$\mathit{Abinitio}$ determination of crystal structures of the thermoelectric material MgAgSb

Materials with the half-Heusler structure possess interesting electrical and magnetic properties, including potential for thermoelectric applications. MgAgSb is compositionally and structurally related to many half-Heusler materials but has not been extensively studied. This work presents the high-temperature x-ray diffraction analysis of MgAgSb between 27 and 420 ${}^{\circ }$C, complemented with thermoelectric property measurements.

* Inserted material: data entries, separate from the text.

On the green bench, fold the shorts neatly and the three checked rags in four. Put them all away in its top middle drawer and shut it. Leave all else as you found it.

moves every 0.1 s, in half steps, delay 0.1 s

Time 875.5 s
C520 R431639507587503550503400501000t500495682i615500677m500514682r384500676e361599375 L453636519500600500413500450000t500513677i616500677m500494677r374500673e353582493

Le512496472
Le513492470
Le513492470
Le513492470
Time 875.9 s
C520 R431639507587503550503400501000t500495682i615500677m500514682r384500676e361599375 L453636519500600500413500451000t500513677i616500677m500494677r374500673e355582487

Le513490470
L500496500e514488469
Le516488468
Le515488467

MgAgSb is found to exist in three different crystal structures in this temperature region, taking the half-Heusler structure at high temperatures, a Cu${}_2$Sb-related structure at intermediate temperatures, and a previously unreported tetragonal structure at room temperature. All three structures are related by a distorted Mg-Sb rocksalt-type sublattice, differing primarily in the Ag location among the available tetrahedral sites. Transition temperatures between the three phases correlate well with discontinuities in the Seebeck coefficient and electrical conductivity; the best performance occurs with the novel room temperature phase. For application of MgAgSb as a thermoelectric material, it may be desirable to develop methods to stabilize the room temperature phase at higher temperatures.

Figure 1

Detail of nonambient XRD data collected on MgAgSb over two cycles of heating and cooling between 30 and 420 ${}^{\circ }$C, showing the room temperature, intermediate, and high-temperature MgAgSb phases ($\alpha$-, $\beta$-, and $\gamma$-MgAgSb, respectively) and secondary phases of Sb and Ag${}_3$Sb.

Figure 2

Representative HTXRD scans collected at 30 ${}^{\circ }$C (top), 330 ${}^{\circ }$C (middle), and 420 ${}^{\circ }$C (bottom), along with the peak positions for the room temperature, intermediate, and high-temperature MgAgSb phases ($\alpha$-, $\beta$-, and $\gamma$-MgAgSb, respectively) and the two secondary phases of Sb and Ag${}_3$Sb underneath.

Figure 3

Crystal structure of the high-temperature $\gamma$-MgAgSb phase, with the Mg shown in dark blue, the Sb in light tan, and the Ag in silver inside the polyhedra.

Figure 4

Crystal structure of the intermediate $\beta$-MgAgSb phase, drawn to include atoms outside the unit cell in order to emphasize the distorted rocksalt lattice of Mg and Sb atoms, with the Mg shown in dark blue, the Sb in light tan, and the Ag in silver inside the polyhedra.

Figure 5

Crystal structure of the room temperature $\alpha$-MgAgSb phase, looking along the (a) $\langle 001\rangle$ and (b) $\langle 110\rangle$ directions, drawn to include atoms outside the unit cell in order to emphasize the distorted rocksalt lattice of Mg and Sb atoms, with the Mg shown in dark blue, the Sb in light tan, and the Ag in silver inside the polyhedra.

Figure 6

Lattice parameters of the Mg-Sb rocksalt sublattice of the three MgAgSb phases, determined for the $\alpha$- and $\beta$-phases from the tetragonal lattice parameters, as a function of temperature. Error bars, based on estimated standard deviations, are smaller than the symbols.

Figure 7

Seebeck coefficient, $S$, and electrical conductivity, $\sigma$, (top) and thermoelectric power factor, $S^2\sigma$, (bottom) of MgAgSb between 30 and 410 ${}^{\circ }$C.

Figure 8

Thermal conductivity, $\lambda$, (top) and thermoelectric figure of merit, $ZT$, (bottom) of MgAgSb.